S3 compatible object storage in a single binary. Stuff it in, pull it out later.
Hamster is a self hosted, S3 compatible object store built around one idea: object storage should be simple to run and safe with your data, without a heavyweight distributed system or a restrictive license.
Status: early development (v0). Not production ready. The design is settled and the core is being built in the open. Please don't trust real data to Hamster yet. Star or watch the repo to follow progress toward v1.
When MinIO archived its community edition in 2026 and steered users toward a commercial product, the open source S3 stores that remain split into two camps: feature-rich systems that bring real operational weight, and admirably simple ones that leave out the features regulated data can't live without.
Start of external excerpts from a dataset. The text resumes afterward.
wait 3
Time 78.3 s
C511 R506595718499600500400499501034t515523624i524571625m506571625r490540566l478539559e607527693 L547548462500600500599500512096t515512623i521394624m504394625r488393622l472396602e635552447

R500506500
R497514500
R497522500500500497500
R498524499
Hamster aims for the missing middle:
- A single binary you can run anywhere — no ZooKeeper, no etcd, no external database.
- Erasure-coded durability, so storage stays cheap without giving up safety.
- The compliance controls simpler stores skip: versioning, object lock, and WORM retention — what retention and audit regimes (HIPAA, SEC 17a-4 territory) actually ask for.
- A permissive Apache 2.0 license, so you can build on it without legal friction.
- Single binary, no external dependencies. Laptop, VPS, or cluster — nothing else to operate.
- S3 compatible. Works with existing S3 SDKs, CLIs, and tools.
- Durable by default. Reed–Solomon erasure coding spreads each object across independent failure domains, so you can lose drives or whole nodes without losing data.
- Grows smoothly. Partitioned placement rebalances as you add capacity — add a node and data redistributes without reshaping the cluster.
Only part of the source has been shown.